34 急変


 闇の中に腐ったような匂いが充満している。

 ぴちょん、ぴちょんと続く、滴下てきかの音が苛立いらだちをつのらせる。

 そこに己の獣じみた荒い呼吸がにじむ。その数を数えるだけで、他に出来る事が何もない。衛士えじによって手枷てかせと目隠しは外されたが、その時に殴りかかった為、返しで腹に一撃を食らい気絶したらしい。どれくらいの時間意識を手放していたのかまるで分からないが、目覚めた時には、己の顔は自身の吐瀉物としゃぶつまみれになっていた。

 蔓斑つるまだらは、沸き上がり続ける憎悪をとどめる術を持たなかった。

 時折生温い風が吹き込んでは、蔓斑の頬を撫でて神経を逆撫でにする。

 持てる者は、残虐だ。

 自分達のような何も持たない者が抱える憎悪が一体何に起因するのか、それに対して意識を払おうとすらしない。横目で眺めてそのまま通り過ぎるばかりで、今ここにある踏みにじられた物が何なのか、決して知る事がない。

 持てる者が持つ事を赦されるのは、それだけの役割を果たす義務があるからだ。それを為さずして、その特権だけを当たり前のように食らう者共を、決して、決して赦せない。

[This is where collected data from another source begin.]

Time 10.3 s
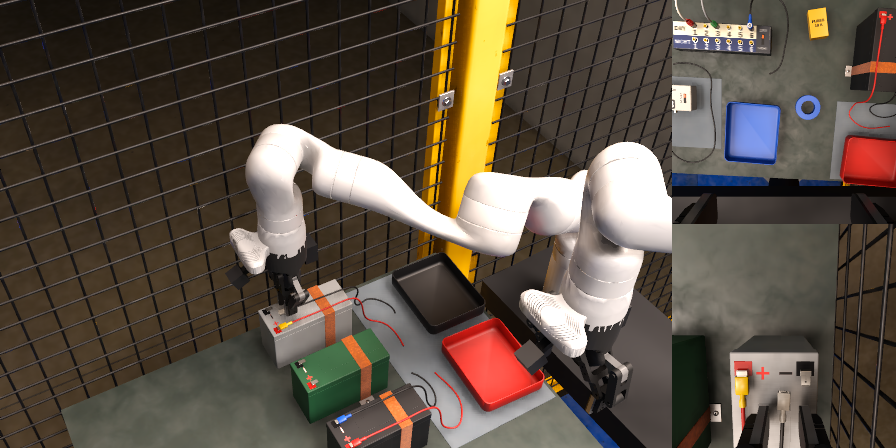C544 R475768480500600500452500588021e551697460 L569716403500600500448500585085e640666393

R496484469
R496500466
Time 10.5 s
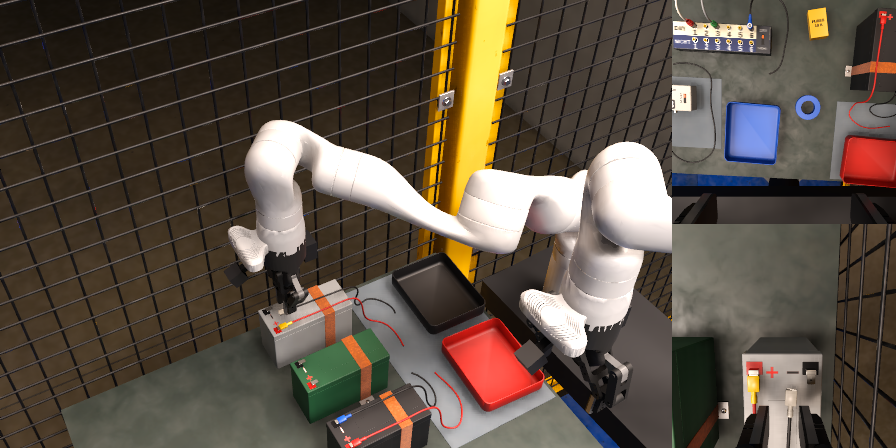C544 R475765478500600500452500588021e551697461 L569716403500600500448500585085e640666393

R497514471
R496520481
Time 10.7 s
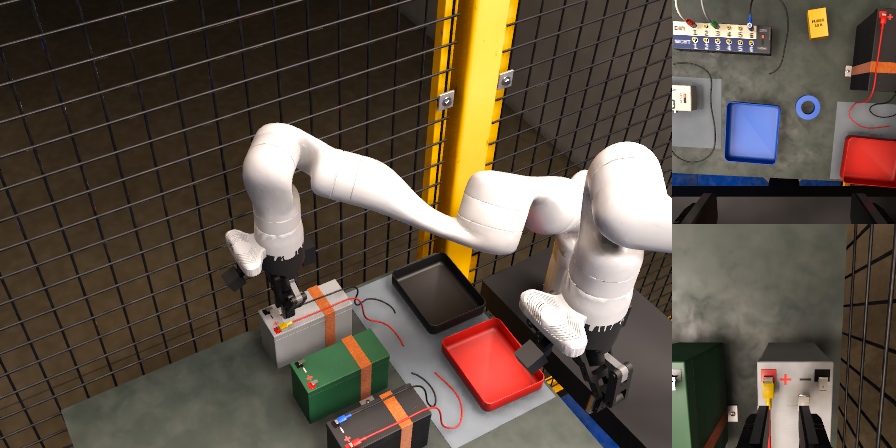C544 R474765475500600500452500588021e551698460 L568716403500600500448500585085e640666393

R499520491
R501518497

 その上、俺が持つただ一つのものを、当たり前の顔をして奪って行きやがった。

 赦せるか。

 赦せるわけがあるか⁉

 蔓斑は自分の足首に拳を振り下ろした。枷でも足でもどちらでもいい、早く砕けろと念じて拳を振り下ろした。

「割れろ! 割れろ! 割れろおおおおお‼」

 あれは、あれだけは、あれだけは奪われてなるものか!

 やがて、拳の皮膚はめくれ、血が飛び散り、足首は痣で赤黒く腫れ上がった。

 それが、どれ程の時間続いただろうか。

 滴下の音。腐臭。自身の吐瀉物。

 憎悪。満ちていく怒り。

 暴力。報復。この世は、この世界は。


 ――俺を拒絶するなら、焼け落ちて崩れてしまえ‼


汐埜しおのおおおおおおおお‼」

 ごぎり、と鈍い音が体の中から響く。あまりの激痛にもんどりうって、蔓斑はそのまま気を失った。潰された踵から、足枷の環がずるりと抜ける。そして、からん、と石畳に横たわった。


          *


 の量が尋常ではない――という邑長邸からの報せに八俣やまたが飛び起きたのは寅の刻の事だった。不安げな顔の妻と顔を見合わせ、行って来ると八俣は立ち上がった。騒ぎに眼をこする娘の頭を一撫でして土間で履物を履くと、納屋から息子が顔を出した。

「――父さん、急患か?」

 息子が八俣へと向けるその眼差しは、寝起きのそれとは思われなかった。まだ寝付いていなかったらしい。遅い帰宅に夜這いという苦しい言い訳――近年何度か疑わしい事があったので、それとなく邑の年頃の娘がある家々に尋ねてみたが、該当しそうな相手はいなかった――ので、それが本当とは思っていなかったが、ならば親しく交わる友でもできたのだろうと判じた。息子にも夜通し人と語り合うような機会を少しは与えてやりたかったから、嘘と知りつつ見逃した。自分達の策謀によって、この息子には不自由を与える事になる。その罪滅ぼしでもあった。

「ああ、行って来るわ」

「父さん!」

 切羽詰まった声に振り返ると、強張った顔で息子は「――何でもない、気ぃ付けてな」と、振り絞る様に言った。

「寝て待っとり」

 その後はもう、振り返らなかった。だから、八咫やあたが父の姿が角の向こうに消えるまでずっとずっと見詰めていた事を知る事はなかった。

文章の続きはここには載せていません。